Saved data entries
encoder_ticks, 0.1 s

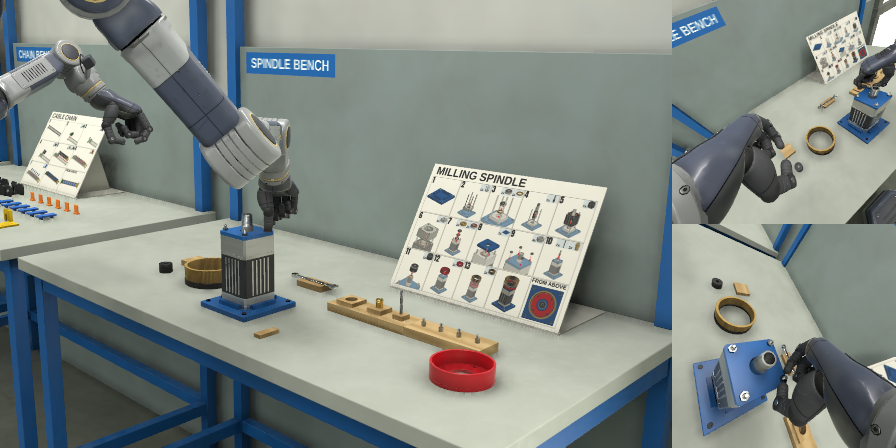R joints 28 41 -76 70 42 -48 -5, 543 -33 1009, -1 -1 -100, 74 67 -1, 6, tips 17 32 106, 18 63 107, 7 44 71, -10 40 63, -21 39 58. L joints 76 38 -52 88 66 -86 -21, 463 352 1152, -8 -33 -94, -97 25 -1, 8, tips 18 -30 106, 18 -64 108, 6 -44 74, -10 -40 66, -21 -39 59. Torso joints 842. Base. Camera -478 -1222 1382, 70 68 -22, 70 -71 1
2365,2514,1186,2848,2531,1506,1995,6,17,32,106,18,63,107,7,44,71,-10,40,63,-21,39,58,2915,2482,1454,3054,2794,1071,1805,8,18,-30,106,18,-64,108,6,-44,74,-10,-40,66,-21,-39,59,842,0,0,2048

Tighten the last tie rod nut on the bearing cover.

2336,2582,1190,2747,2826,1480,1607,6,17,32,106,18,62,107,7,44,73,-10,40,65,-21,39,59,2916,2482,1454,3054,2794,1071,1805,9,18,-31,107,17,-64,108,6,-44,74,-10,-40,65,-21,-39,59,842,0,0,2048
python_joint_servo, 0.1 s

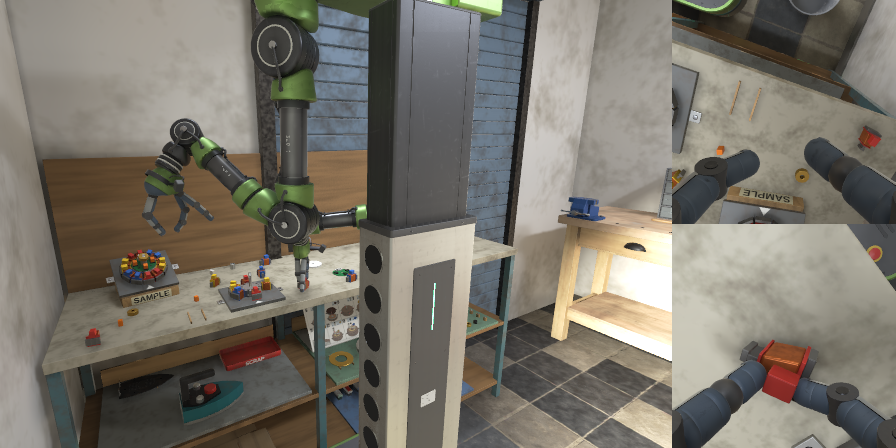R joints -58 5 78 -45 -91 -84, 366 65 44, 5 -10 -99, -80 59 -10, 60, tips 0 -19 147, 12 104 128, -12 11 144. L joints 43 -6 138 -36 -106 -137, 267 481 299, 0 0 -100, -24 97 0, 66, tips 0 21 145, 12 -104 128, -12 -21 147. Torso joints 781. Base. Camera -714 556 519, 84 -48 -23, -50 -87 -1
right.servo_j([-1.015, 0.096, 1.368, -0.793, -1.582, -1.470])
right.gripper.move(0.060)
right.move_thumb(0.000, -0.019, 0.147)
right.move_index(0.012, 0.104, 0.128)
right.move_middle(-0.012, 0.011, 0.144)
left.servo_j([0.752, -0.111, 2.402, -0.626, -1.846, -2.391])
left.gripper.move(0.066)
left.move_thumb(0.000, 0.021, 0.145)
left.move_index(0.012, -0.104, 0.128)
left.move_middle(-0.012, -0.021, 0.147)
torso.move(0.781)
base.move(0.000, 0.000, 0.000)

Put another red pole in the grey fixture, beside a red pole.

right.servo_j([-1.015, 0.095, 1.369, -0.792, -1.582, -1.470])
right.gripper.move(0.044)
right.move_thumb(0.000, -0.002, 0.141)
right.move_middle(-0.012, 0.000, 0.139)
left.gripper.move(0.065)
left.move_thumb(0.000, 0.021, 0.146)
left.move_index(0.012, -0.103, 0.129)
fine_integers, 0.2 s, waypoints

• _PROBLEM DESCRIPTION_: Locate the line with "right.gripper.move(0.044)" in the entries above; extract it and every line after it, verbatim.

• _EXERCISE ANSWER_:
right.gripper.move(0.044)
right.move_thumb(0.000, -0.002, 0.141)
right.move_middle(-0.012, 0.000, 0.139)
left.gripper.move(0.065)
left.move_thumb(0.000, 0.021, 0.146)
left.move_index(0.012, -0.103, 0.129)
fine_integers, 0.2 s, waypoints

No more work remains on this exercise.